Aku menyesal telah membuat Patricia menangis di rumah sakit.

Sekarang Aku hanya terbaring di kasur yang besar, kamar yang luas berisikan meja, kursi roda, lemari, dan canvas untuk terapi ku. Suara helikopter terdengar di ruang kamar ku, apakah karena hujan jadi memakai helikopter? Ataukah karena macet jalannya?

“Leona, ayo kita kemas-kemas?” Suara itu terdengar jelas di kuping ku, suara kekasihku. Aku tidak tahu sejak kapan dia sudah berkemas, karena aku tidak bisa menggerakkan bola mataku seperti dulu lagi, mungkinkah satu jam dia sudah ke kamar ku jadi aku tidak mengetahui kapan dia bergegas ke kamar ku?
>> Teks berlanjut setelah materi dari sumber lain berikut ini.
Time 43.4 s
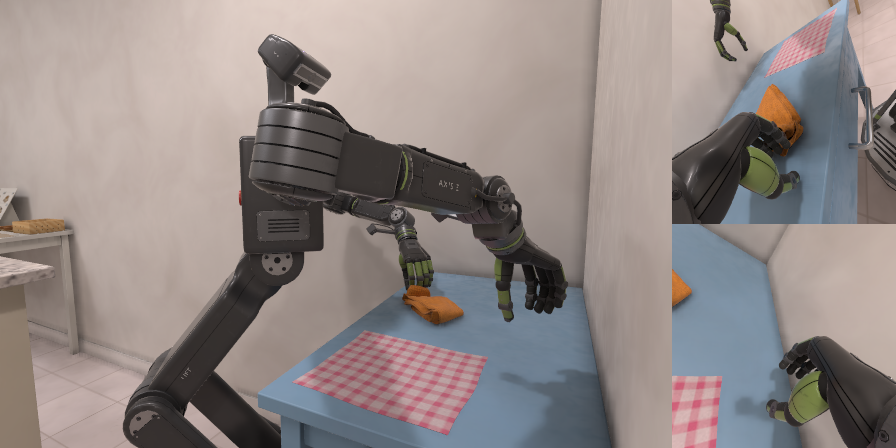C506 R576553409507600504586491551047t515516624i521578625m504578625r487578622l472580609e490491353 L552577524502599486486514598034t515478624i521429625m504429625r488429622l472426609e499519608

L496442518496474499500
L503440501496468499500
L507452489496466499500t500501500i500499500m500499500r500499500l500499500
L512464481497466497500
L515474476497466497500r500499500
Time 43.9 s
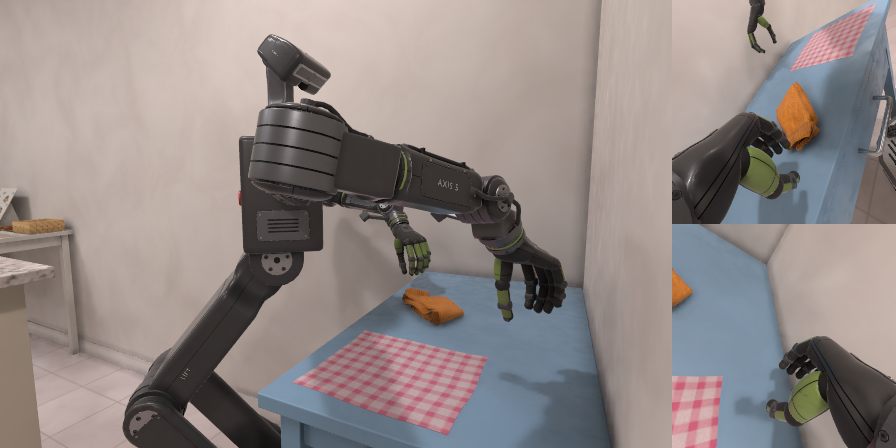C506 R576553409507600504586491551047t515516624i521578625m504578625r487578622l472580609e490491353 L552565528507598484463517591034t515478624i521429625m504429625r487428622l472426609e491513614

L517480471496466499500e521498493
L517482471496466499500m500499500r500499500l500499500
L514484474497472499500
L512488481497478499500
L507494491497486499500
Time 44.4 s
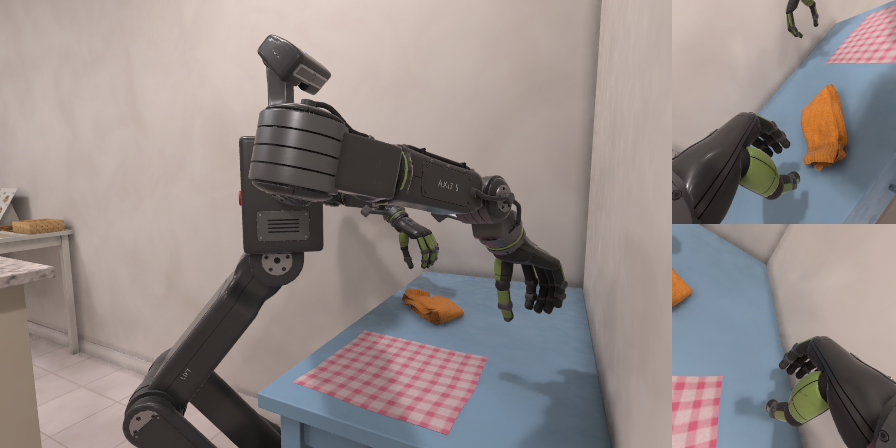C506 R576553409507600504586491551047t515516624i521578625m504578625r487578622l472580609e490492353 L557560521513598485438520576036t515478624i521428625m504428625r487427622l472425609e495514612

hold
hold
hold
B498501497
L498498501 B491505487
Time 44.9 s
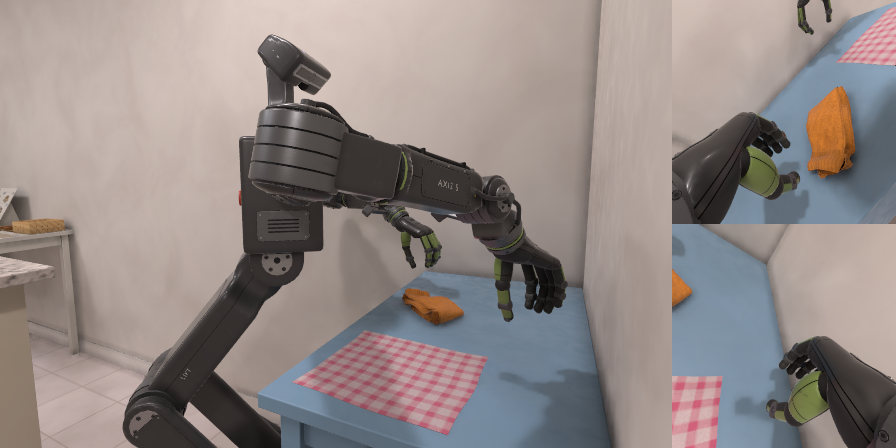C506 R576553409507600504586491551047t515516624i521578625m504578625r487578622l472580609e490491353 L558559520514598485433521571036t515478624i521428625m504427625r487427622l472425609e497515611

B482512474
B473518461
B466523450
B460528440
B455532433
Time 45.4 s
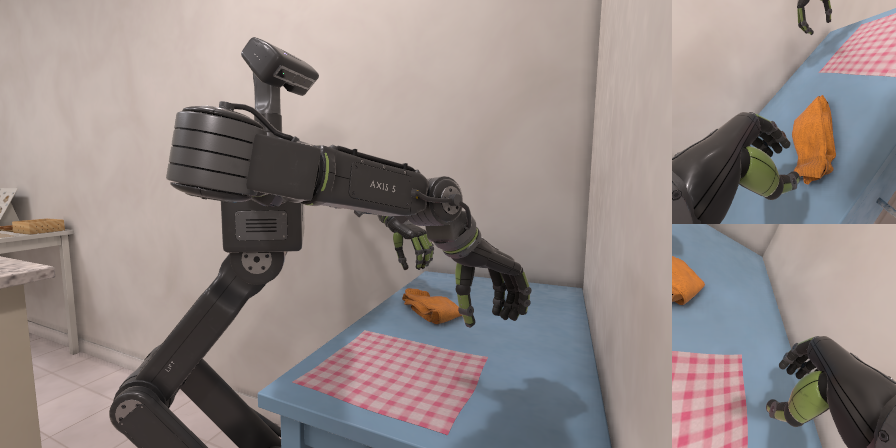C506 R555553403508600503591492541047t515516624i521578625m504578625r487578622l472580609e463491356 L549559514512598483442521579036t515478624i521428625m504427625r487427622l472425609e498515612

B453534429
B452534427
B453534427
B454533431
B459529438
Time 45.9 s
Apakah dia lewat jendela kamar ku?

“Maafkan aku merepotkan mu.”

“Kamu tidak merepotkan ku … sudahlah kita harus bergegas.”
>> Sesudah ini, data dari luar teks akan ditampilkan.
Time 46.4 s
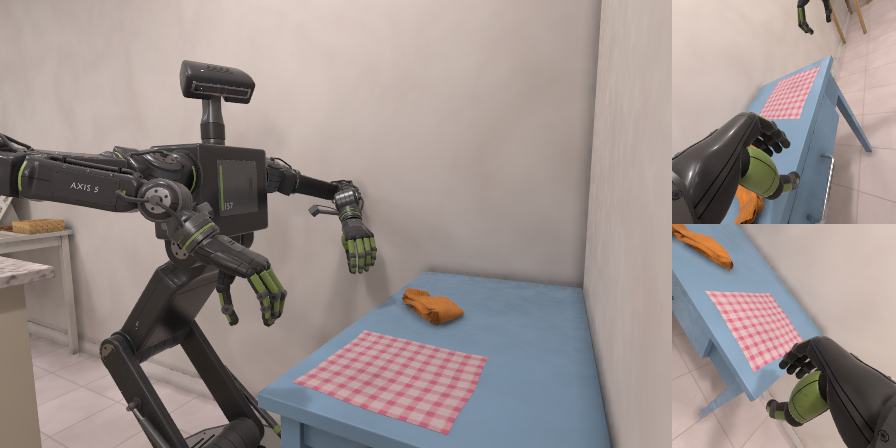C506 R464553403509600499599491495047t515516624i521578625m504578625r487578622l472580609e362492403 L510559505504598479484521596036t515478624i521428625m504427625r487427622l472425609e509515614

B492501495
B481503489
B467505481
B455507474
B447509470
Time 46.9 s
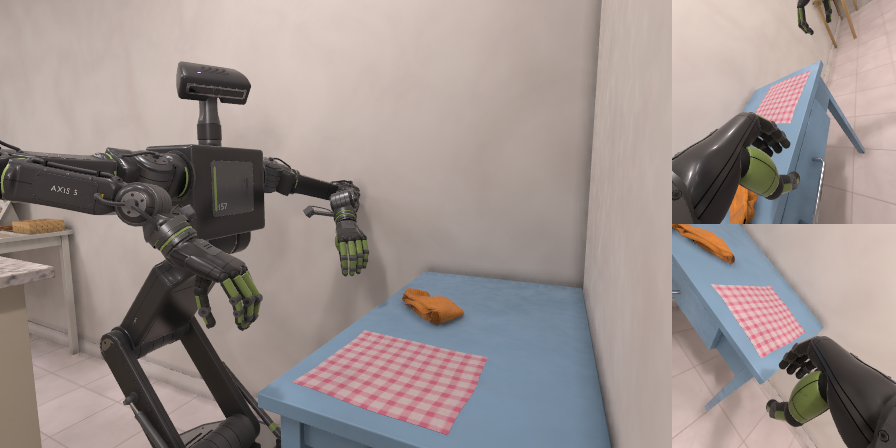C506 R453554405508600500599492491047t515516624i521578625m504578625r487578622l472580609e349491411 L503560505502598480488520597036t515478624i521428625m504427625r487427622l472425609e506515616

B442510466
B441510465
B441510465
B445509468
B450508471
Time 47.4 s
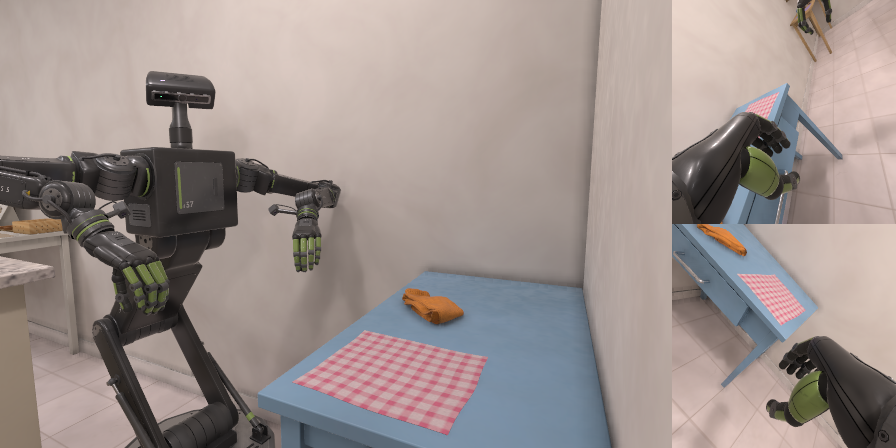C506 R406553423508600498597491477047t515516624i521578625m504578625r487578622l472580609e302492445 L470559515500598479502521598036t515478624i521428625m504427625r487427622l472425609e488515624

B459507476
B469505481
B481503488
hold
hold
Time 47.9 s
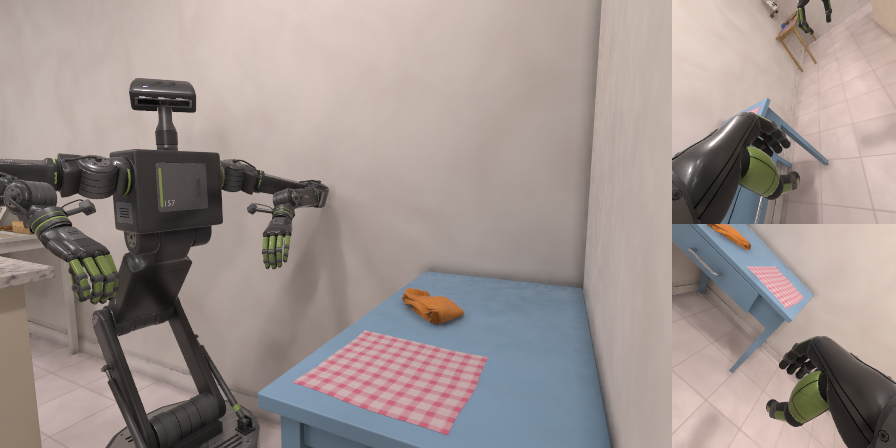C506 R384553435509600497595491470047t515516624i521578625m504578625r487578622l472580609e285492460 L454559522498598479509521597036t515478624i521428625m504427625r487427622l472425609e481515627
 Komunikasi ku dengan pacar ku berjalan dengan lancar. Alat dari Dokter Albert membuatku bisa berbicara, dia memberi ku saat aku terapi di rumah sakit. Dokter Albert adalah paman ku dari ayah dia bertanggung jawab merawat ku selama aku sakit. Aku meneteskan air mata, karena telah merepotkan banyak orang.

Huft‼Huft‼

Aku tidak tahu berapa lama lagi akan bertahan. Aku di bawa melalui pintu kamar untuk mempermudah mendorong kasur dorong atau mengangkat tandu. Perawat dan dokter membawa ku menuju pintu belakang yang dekat dengan kamar ku. Perlahan aku mengatur nafas yang sesak, aku berharap tidak mati karena aku harus kerja demi ibuku. Penyakit ku –aku tidak boleh berprasangka buruk pada Tuhan, mungkin ini ujian ku, dan teguran karena aku tidak bisa menjaga kesehatan ku. Aku mendengar suara perawat dan pacar ku.

“Sus, tolong selamatkan pacar ku.”

“Kami akan menyelamatkan sebisanya, apakah tuan mau ikut?”

“tidak, terima kasih. Aku jaga rumah, karena ibunya belum pulang.”

Namun, entah kenapa, aku seperti anak kecil emosi ku labil, aku berubah dari wanita karier menjadi wanita cacat yang hanya duduk di kursi roda, baring, makan menggunakan selang, dan nafas menggunakan selang. Bila aku ke WC, aku menggunakan kursi roda elektrik dan berpegangan di besi untuk mandi dan buang air. Dan, ibuku selalu menangis ketika aku pergi ke WC. Mungkinkah dia pikir aku akan mati?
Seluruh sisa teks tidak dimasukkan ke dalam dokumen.